Die notgedrungen um ein Jahr verschobene EM 2020 war ein waghalsiger Großversuch. Natürlich gelenkt von geschäftlichen Interessen, denn Spiele vor Publikum verkaufen sich halt besser. Und die Erlöse aus dem Ticketverkauf sind bei Gesamteinnahmen von mehr als zwei Milliarden Euro - das Gros durch den Verkauf der Medienrechte - nicht völlig zu verachten. Die Uefa verpasste es, eine verbindliche Vorgabe an maximaler Stadionauslastung festzusetzen. Auch wenn beispielsweise in Budapest nur Geimpfte, Genesene und Getestete streng kontrolliert in die Puskas-Arena strömten: Dort Spiele vor ausverkauftem Haus zu veranstalten, vermittelte falsche, verstörende Signale.

Immerhin: Die Idee der paneuropäischen EM ist Geschichte

Uefa-Chef Aleksander Ceferin hat immerhin deutlich gemacht, dass das Modell einer paneuropäischen EM gescheitert ist. Es war die fixe Idee seines Vorgängers Michel Platini, der unter ganz anderen Umständen dem Turnier diese Idee vor neun Jahren überstülpte. Ceferin ließ nicht unerwähnt, dass die grenzwertigen Reisebewegungen - allein die Schweiz legte mehr als 15 000 Flugkilometer zurück - teils einen Wettbewerbsnachteil bedeuteten. Zum einen wurden damit auch alle Nachhaltigkeitsbemühungen torpediert.
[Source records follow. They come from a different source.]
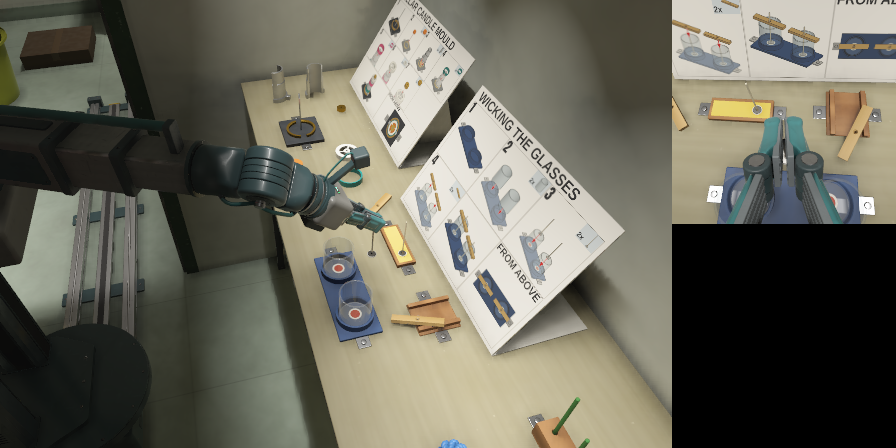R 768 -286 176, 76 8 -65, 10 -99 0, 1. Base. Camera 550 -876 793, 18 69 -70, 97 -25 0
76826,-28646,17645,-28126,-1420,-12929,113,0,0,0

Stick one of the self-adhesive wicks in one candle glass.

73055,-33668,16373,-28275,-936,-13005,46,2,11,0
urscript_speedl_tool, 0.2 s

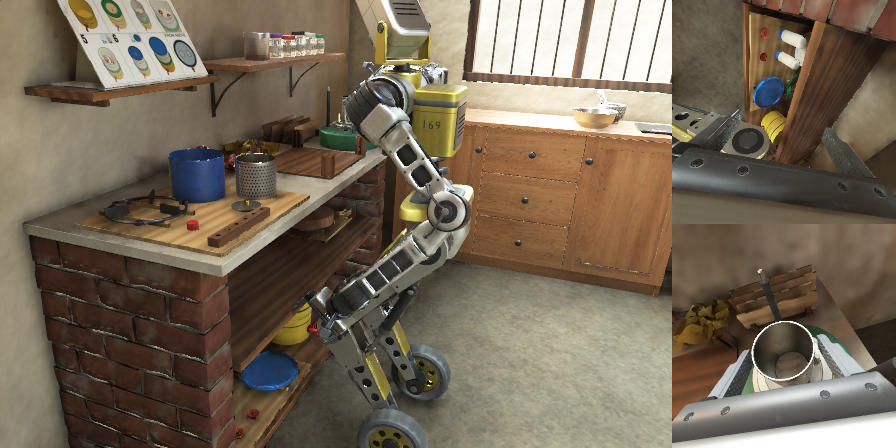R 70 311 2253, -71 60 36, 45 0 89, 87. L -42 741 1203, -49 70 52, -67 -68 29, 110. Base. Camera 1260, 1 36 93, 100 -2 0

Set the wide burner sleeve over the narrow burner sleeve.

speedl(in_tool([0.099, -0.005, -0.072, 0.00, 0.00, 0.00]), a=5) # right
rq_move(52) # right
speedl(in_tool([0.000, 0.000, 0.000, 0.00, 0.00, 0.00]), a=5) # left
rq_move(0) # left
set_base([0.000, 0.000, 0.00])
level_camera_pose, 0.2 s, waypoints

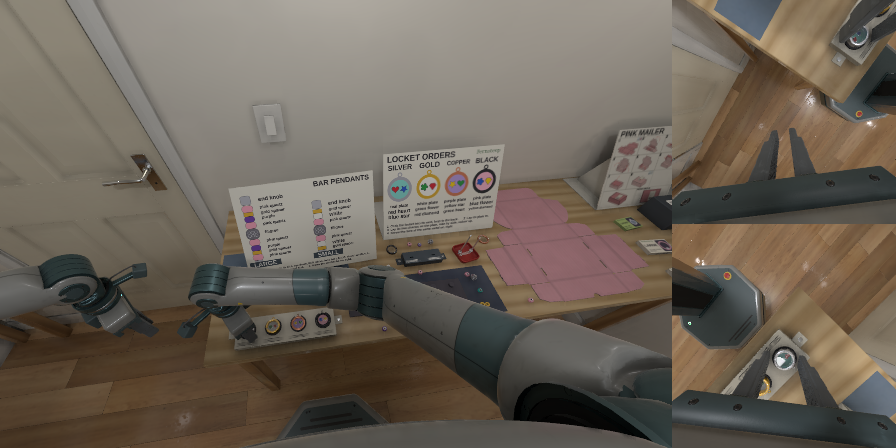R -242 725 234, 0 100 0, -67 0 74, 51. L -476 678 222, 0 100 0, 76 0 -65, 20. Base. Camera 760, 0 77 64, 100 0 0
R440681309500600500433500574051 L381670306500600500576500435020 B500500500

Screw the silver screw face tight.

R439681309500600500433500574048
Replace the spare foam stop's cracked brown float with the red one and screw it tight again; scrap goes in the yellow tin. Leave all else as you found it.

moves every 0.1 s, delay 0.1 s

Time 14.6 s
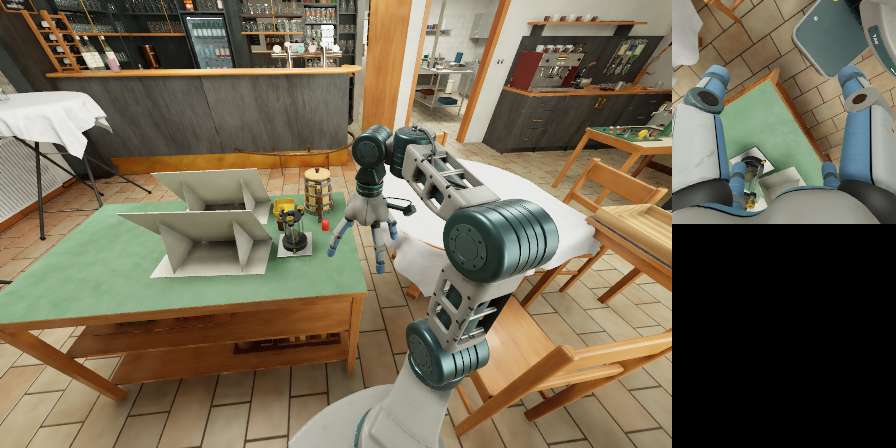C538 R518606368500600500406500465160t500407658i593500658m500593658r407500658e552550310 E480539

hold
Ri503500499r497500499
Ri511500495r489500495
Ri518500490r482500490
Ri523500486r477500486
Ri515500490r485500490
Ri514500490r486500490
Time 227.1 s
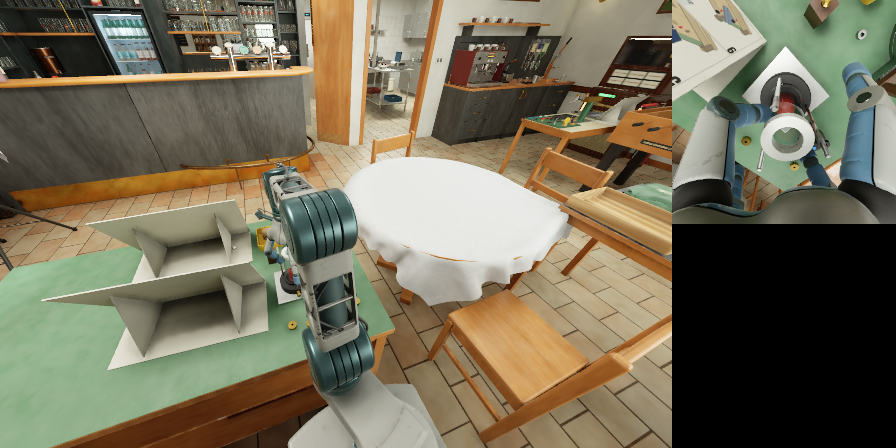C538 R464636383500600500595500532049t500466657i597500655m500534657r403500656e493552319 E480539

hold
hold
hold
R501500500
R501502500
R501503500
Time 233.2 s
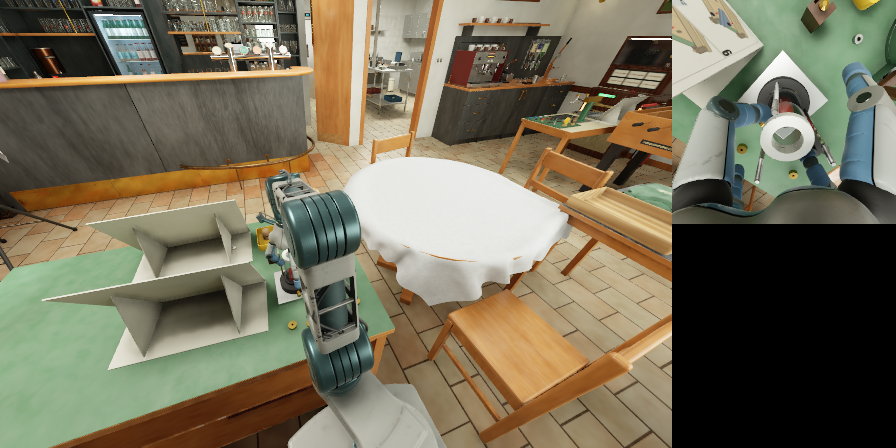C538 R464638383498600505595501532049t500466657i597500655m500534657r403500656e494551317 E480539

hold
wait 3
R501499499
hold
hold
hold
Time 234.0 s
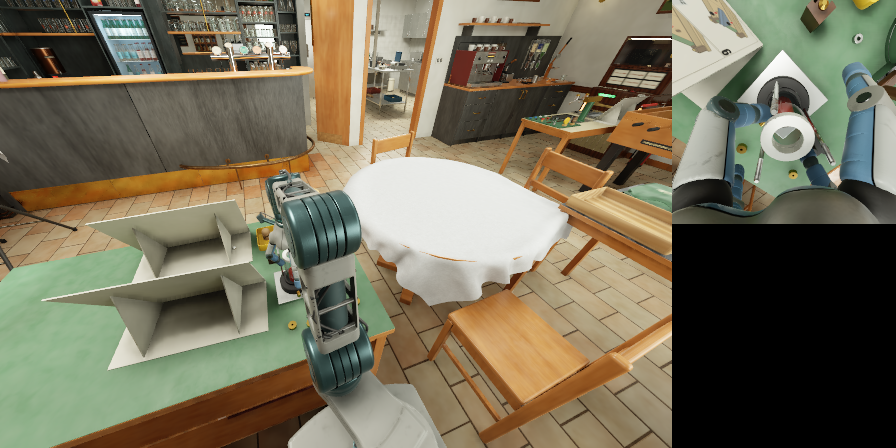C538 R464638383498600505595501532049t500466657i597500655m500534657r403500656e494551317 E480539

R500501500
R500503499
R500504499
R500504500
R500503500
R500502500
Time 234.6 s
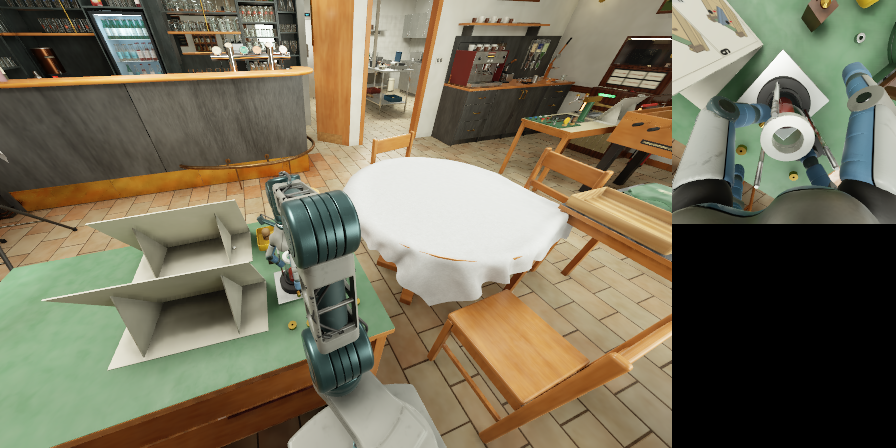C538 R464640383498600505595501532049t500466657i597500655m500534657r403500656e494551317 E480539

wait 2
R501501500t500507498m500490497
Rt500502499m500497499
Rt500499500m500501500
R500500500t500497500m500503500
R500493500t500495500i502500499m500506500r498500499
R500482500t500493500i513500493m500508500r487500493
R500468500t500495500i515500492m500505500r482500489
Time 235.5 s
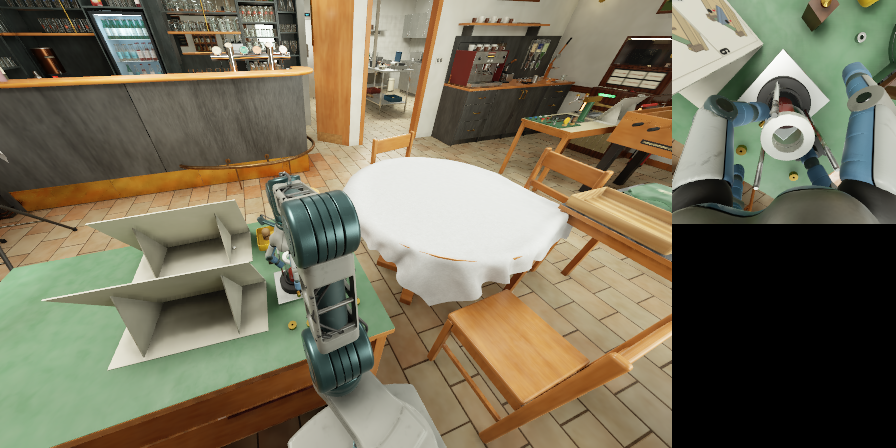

Zum anderen hat sich gezeigt, dass echte Turnieratmosphäre eben nur entsteht, wenn die EM auf ein Land oder eine Region beschränkt ist. Insofern kann die Vergabe der EM 2024 nach Deutschland die Chance sein, aus vielen Fehlern zu lernen und unvergessliche Erinnerungen zu erzeugen, ohne dafür unverantwortliche Gefahren einzugehen.